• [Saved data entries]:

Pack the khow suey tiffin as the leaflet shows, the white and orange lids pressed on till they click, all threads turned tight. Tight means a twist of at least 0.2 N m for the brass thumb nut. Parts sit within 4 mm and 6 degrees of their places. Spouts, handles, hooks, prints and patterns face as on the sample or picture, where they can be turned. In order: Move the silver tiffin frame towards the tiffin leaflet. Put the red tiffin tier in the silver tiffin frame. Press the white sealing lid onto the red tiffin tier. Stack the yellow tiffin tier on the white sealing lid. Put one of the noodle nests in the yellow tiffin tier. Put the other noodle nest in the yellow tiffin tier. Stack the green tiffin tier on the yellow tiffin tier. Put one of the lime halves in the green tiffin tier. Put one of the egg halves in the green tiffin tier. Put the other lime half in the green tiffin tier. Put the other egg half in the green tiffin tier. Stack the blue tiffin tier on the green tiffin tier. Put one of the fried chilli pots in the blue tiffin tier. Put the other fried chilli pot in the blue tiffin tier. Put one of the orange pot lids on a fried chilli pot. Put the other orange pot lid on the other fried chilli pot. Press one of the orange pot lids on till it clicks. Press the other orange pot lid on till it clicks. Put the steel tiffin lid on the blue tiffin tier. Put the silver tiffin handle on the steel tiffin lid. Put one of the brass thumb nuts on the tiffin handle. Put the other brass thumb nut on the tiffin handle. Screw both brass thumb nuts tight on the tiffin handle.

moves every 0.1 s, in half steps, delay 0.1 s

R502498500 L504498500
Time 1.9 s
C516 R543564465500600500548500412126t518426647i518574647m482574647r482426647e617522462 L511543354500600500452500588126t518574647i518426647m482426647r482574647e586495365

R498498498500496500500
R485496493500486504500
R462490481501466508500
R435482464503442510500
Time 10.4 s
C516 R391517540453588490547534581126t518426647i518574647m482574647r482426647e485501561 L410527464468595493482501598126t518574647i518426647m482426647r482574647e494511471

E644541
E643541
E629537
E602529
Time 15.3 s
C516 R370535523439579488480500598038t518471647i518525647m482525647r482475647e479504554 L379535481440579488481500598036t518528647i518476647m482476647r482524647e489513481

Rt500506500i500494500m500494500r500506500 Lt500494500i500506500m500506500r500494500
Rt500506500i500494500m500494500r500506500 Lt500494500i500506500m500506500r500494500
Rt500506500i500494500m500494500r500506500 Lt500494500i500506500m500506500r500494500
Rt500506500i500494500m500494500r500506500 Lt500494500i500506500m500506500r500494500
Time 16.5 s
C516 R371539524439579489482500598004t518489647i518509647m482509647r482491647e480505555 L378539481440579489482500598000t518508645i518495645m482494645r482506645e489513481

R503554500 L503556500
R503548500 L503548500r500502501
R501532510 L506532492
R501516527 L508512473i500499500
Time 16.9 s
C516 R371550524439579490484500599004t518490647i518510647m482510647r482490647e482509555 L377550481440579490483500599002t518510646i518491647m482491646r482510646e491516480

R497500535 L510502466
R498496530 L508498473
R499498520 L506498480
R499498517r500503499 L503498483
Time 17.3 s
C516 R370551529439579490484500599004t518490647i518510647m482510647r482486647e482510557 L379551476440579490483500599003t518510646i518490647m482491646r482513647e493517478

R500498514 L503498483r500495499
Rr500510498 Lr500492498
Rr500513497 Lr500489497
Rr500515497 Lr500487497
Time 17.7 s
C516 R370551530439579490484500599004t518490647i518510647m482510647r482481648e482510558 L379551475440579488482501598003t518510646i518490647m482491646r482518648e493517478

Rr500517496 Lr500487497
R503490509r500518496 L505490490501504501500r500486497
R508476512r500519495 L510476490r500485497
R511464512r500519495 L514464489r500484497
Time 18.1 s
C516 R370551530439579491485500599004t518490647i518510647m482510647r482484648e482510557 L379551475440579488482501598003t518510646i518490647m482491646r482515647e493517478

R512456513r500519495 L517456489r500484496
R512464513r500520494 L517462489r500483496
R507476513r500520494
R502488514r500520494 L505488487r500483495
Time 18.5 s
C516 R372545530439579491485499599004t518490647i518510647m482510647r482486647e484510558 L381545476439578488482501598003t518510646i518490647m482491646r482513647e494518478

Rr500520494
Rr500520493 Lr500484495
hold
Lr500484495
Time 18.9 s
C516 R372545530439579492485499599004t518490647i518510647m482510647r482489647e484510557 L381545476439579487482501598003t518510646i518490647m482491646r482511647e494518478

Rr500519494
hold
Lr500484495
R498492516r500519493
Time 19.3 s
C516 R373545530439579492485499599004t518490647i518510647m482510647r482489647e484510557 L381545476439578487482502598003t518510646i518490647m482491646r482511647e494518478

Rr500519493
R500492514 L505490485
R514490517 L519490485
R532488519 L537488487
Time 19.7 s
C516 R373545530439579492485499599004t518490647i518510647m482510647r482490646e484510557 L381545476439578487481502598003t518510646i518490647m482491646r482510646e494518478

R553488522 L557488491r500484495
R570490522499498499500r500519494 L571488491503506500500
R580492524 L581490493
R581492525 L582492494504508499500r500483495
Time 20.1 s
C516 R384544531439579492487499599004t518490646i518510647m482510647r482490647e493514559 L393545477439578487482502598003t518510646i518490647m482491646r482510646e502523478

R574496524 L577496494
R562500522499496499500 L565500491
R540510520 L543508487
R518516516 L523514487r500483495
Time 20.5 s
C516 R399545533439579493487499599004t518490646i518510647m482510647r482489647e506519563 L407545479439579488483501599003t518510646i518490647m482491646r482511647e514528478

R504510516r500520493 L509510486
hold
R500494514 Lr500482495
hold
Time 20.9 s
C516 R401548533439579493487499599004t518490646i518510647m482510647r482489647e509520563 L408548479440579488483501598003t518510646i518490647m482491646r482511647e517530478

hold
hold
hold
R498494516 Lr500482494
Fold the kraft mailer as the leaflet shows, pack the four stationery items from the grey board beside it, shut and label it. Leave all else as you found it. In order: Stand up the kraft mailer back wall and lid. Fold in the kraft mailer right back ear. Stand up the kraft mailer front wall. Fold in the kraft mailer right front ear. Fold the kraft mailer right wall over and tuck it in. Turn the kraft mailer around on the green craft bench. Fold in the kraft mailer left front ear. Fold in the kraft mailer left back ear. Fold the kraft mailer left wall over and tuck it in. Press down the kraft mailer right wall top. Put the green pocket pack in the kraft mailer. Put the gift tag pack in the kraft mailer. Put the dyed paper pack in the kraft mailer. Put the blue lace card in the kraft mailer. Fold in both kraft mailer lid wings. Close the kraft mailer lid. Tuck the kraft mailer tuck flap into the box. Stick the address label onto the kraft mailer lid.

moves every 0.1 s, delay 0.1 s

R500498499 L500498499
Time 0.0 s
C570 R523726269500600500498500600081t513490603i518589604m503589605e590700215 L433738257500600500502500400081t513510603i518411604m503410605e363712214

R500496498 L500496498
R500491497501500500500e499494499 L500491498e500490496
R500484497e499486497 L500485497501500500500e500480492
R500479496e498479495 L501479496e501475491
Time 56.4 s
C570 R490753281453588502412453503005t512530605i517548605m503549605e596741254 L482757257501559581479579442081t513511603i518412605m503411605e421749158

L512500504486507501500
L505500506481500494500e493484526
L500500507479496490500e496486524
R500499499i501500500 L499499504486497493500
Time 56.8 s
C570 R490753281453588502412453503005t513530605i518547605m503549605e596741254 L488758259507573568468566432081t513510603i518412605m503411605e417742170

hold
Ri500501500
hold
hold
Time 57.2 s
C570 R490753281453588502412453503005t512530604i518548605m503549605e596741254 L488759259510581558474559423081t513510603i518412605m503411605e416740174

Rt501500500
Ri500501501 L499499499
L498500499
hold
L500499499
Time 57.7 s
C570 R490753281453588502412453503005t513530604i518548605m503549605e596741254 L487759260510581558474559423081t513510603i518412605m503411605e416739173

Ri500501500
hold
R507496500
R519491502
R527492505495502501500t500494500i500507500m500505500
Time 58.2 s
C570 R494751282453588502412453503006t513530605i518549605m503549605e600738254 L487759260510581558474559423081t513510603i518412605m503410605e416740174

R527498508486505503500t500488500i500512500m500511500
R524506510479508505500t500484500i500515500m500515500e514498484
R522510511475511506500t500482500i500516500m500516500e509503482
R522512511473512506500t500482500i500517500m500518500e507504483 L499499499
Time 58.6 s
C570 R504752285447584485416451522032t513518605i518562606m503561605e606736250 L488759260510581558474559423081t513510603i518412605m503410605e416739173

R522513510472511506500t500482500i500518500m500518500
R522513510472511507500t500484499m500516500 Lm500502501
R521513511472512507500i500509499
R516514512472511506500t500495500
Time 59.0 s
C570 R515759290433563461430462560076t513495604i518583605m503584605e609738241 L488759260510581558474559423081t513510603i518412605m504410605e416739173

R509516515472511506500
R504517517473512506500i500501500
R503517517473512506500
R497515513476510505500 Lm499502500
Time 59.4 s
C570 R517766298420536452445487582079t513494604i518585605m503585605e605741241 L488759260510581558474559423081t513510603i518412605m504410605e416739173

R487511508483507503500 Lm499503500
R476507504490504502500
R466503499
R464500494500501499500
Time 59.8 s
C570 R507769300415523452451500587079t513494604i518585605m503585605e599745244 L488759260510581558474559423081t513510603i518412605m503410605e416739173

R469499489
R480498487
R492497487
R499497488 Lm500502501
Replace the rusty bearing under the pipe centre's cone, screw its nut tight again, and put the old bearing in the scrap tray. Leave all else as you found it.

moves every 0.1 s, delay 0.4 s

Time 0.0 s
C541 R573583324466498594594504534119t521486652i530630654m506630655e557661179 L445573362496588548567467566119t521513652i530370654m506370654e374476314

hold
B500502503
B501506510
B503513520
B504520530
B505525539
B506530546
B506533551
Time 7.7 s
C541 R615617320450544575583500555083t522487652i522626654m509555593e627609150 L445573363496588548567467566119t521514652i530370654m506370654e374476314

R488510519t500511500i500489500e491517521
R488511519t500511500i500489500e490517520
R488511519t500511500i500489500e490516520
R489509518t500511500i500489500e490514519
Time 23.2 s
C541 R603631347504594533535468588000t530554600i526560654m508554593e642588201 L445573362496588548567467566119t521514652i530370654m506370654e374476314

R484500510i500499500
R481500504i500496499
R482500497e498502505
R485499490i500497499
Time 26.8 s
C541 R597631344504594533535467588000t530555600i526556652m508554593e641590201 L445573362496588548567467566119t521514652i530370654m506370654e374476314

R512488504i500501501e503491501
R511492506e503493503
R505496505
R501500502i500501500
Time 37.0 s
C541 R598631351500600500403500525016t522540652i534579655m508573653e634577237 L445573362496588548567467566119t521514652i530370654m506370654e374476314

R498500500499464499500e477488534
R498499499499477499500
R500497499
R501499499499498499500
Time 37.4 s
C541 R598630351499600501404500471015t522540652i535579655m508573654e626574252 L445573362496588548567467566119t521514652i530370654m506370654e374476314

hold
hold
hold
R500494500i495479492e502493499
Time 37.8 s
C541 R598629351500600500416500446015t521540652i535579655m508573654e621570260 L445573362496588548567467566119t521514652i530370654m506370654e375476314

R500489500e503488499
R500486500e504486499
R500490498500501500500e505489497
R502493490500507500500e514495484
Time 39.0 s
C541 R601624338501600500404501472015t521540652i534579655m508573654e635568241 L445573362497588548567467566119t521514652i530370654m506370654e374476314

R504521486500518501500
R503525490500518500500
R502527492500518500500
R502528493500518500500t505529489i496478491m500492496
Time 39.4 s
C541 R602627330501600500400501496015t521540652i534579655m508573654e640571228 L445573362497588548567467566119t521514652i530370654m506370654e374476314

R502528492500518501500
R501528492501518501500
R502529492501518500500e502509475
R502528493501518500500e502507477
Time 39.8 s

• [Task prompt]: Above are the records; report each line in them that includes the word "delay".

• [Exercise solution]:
moves every 0.1 s, in half steps, delay 0.1 s
moves every 0.1 s, delay 0.1 s
moves every 0.1 s, delay 0.4 s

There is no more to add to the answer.